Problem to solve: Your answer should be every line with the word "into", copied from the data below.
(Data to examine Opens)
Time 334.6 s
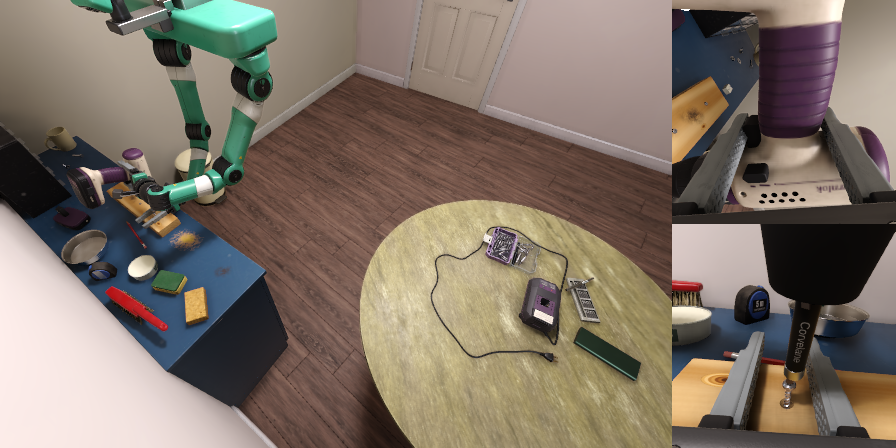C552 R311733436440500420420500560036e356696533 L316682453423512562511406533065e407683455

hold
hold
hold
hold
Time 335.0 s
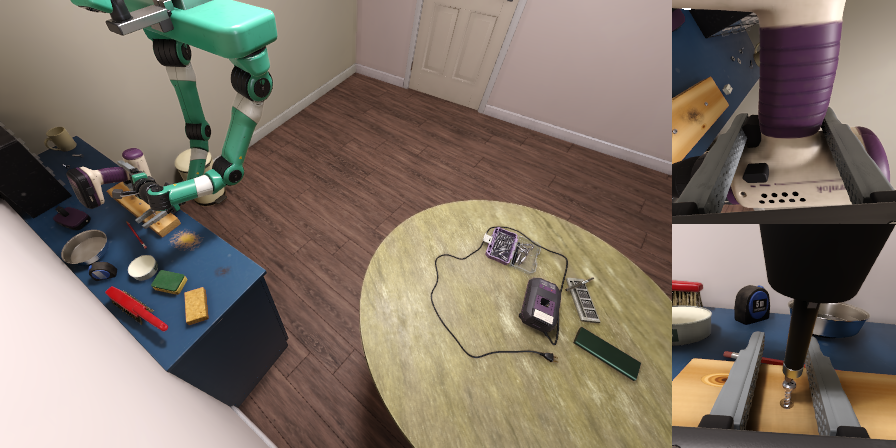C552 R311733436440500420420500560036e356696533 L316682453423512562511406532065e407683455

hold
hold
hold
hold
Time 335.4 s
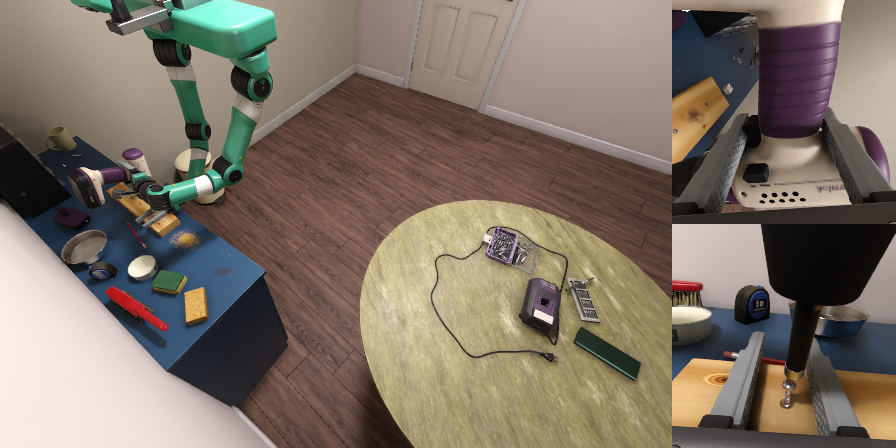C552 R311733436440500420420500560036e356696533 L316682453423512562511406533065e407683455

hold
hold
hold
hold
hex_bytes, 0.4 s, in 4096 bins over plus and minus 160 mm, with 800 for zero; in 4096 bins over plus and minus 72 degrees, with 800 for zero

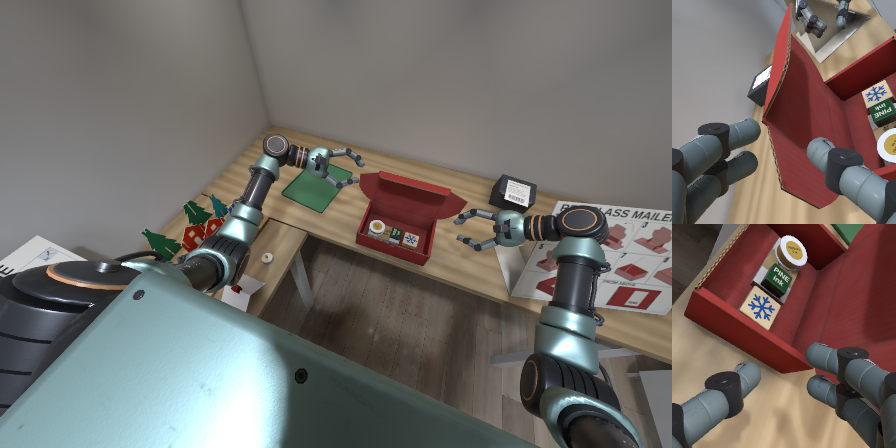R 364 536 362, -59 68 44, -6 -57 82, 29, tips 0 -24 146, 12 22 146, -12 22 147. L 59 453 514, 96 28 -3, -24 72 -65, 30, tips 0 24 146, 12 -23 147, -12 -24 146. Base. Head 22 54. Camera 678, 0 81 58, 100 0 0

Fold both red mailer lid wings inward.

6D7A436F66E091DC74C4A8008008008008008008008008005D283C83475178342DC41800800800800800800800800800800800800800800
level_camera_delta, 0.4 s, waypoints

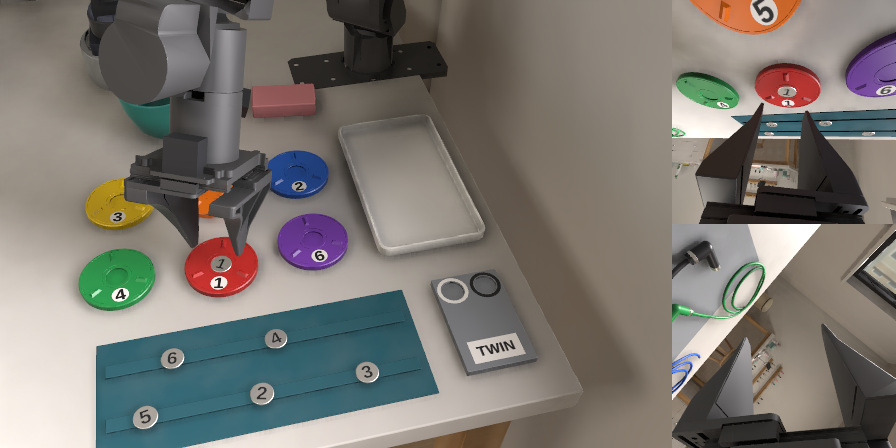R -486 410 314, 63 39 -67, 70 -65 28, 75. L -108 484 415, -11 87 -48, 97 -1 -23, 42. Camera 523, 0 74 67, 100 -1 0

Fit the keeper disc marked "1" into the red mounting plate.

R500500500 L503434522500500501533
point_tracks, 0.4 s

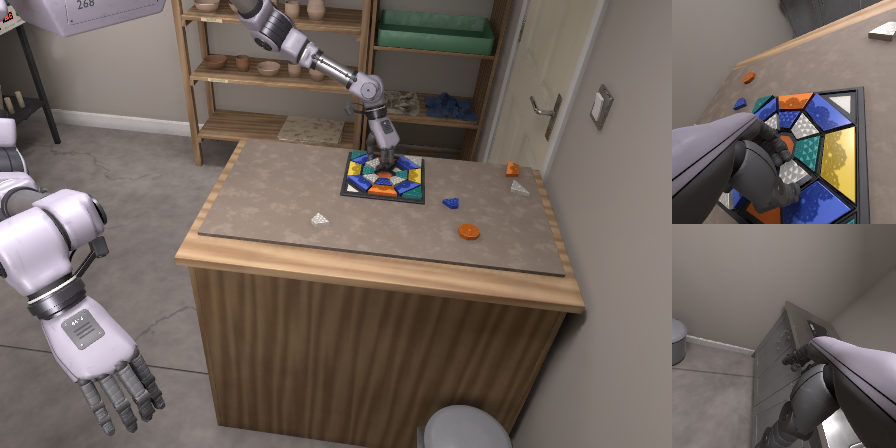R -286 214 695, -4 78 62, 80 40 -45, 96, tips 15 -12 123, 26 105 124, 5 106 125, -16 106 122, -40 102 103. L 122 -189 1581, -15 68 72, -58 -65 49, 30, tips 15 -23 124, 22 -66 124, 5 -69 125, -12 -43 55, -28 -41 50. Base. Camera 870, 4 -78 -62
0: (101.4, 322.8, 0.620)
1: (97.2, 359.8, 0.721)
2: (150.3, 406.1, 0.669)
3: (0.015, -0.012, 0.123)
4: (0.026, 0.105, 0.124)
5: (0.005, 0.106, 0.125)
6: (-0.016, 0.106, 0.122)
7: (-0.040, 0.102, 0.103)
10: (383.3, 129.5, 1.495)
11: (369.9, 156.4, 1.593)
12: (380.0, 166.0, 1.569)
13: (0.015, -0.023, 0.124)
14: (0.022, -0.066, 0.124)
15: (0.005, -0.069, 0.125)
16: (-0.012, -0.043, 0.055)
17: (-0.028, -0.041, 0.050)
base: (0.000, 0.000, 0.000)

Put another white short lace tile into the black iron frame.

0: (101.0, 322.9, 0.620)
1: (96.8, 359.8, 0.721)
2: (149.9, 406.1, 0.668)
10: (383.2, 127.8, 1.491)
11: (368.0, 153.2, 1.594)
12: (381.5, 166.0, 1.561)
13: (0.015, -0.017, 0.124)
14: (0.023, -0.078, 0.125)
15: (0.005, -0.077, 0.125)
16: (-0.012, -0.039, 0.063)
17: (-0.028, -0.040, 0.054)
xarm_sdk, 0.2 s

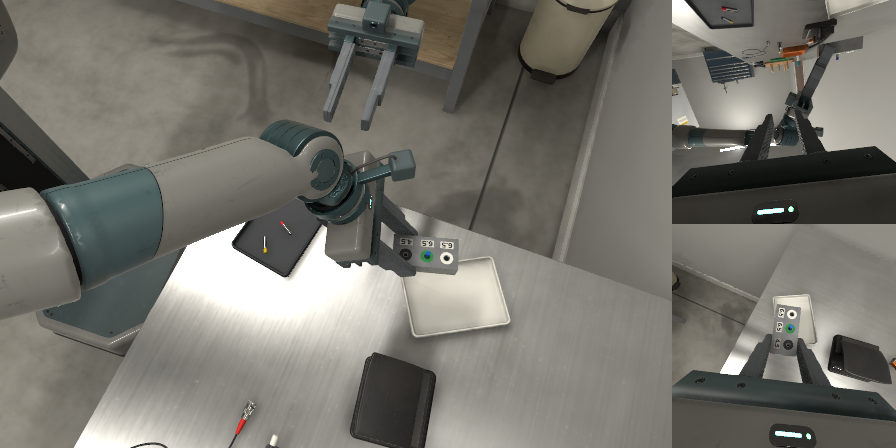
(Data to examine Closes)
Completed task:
Fit the keeper disc marked "1" into the red mounting plate.
Put another white short lace tile into the black iron frame.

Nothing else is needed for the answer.